Fig. 6. CA compounds prevent rd10 retinas degeneration.

a Ratio of the thickness of the outer nuclear layer (ONL) and inner nuclear layer (INL) in retinas of rd10 mice treated from P18 to P25 with daily i.p. injection of the vehicle only or 40 mg/kg bw of CA77. n = 8 (vehicle) and 9 (CA treated), from 3 independent experiments. b Cone (green) and rod (magenta) arrestin markers in temporal central retina of rd10 mice treated as in a. Nuclei are highlighted with DAPI. c Quantification of outer segment (OS) length of the rods (left) and number of cones (right) measured in the whole retina with the markers used in b. n = 4 areas per animal, 4 mice per condition. d mRNA levels of rho in the same animals used in a. n = 10. e, f Representative image of the immunostaining for GFAP in the same retinas (e) and corresponding quantification of the GFAP projections (f). n = 4. g Immunoblot for the indicated proteins in retinas of mice treated as in a. 4 different mice are shown.
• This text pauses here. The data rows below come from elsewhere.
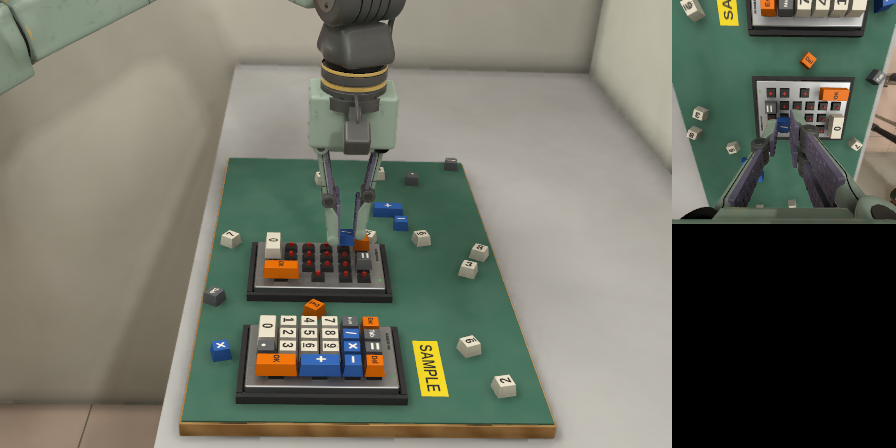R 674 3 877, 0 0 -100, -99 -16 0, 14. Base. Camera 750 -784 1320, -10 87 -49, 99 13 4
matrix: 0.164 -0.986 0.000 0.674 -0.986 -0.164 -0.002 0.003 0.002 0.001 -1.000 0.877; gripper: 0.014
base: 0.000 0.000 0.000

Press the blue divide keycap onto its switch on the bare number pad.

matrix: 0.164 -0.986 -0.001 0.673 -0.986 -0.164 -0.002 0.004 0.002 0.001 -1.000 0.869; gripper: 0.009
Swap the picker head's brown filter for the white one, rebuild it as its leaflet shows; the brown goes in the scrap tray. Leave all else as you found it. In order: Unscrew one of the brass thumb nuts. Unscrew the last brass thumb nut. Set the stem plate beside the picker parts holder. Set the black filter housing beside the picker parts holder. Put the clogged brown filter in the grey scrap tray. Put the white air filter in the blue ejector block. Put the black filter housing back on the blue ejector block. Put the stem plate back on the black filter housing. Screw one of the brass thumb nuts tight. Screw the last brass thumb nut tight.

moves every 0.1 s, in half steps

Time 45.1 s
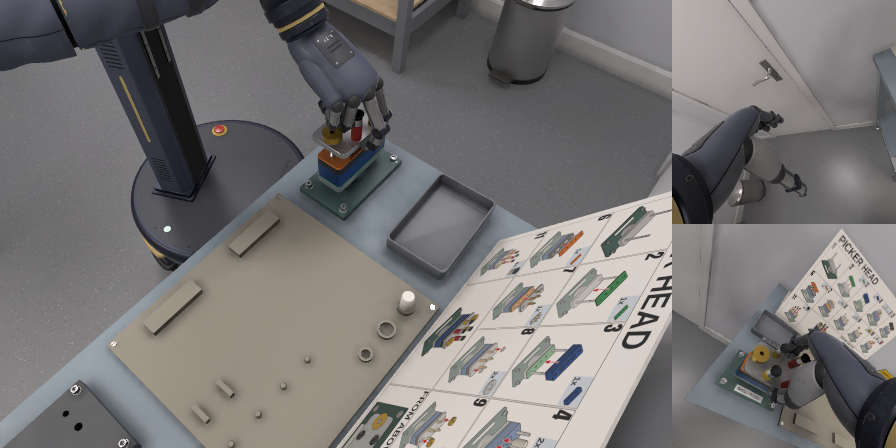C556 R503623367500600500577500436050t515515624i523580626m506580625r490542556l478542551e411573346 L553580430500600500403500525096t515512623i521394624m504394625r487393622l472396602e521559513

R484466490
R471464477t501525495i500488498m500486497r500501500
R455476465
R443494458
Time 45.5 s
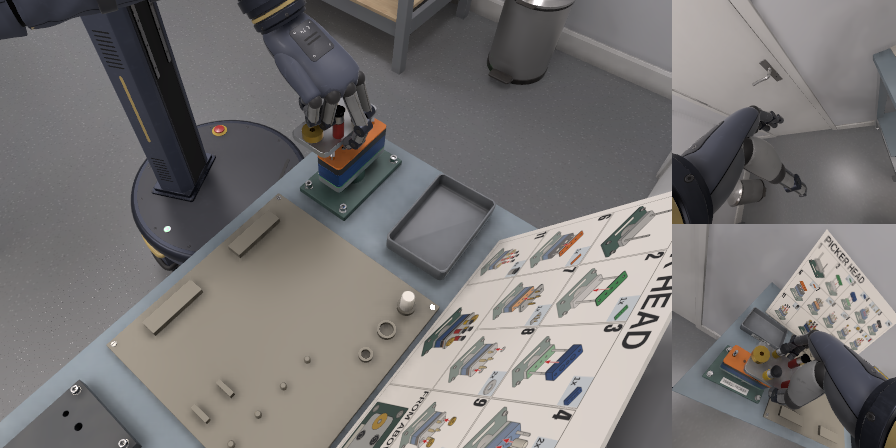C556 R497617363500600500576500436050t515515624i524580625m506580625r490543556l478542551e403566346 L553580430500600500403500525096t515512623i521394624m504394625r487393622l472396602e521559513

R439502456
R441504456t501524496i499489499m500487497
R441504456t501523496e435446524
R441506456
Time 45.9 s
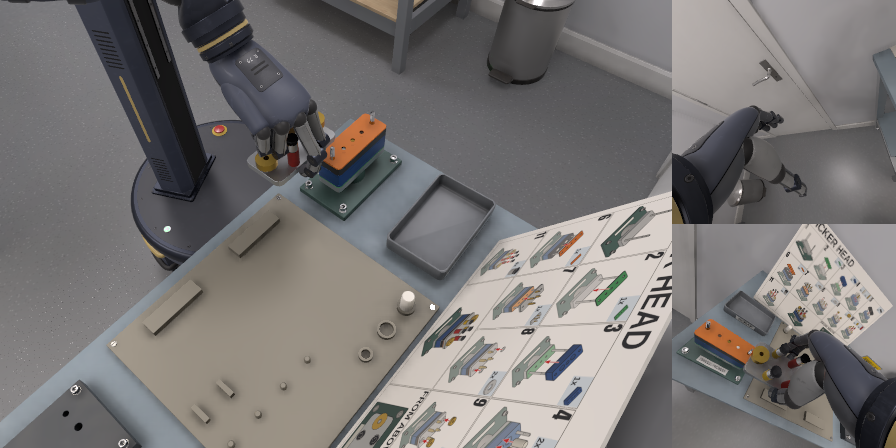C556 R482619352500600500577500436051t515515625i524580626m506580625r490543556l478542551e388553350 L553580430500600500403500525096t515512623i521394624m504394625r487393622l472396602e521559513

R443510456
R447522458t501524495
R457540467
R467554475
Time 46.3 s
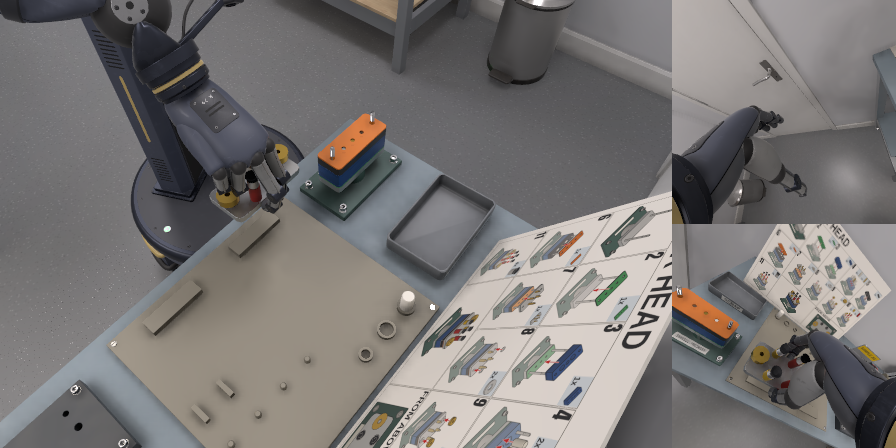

Right: Densitometric quantification of L2A in n = 4 different mice. Values are expressed as arbitrary units. h, i Electroretinogram wave amplitudes at P33 from rd10 mice injected with CA77 or vehicle as in a (h) measured as shown in the traces (i). n = 10 veh and 12 CA77. Individual values and mean + s.e.m. are shown. Two-way ANOVA followed by Bonferroni’s multiple comparisons post-hoc test was used in a, and unpaired two-tailed t test in all others. *p < 0.05 and **p < 0.01. Uncropped blots are in Supplementary Fig. 10. Source data and exact p values are provided as a Source Data file.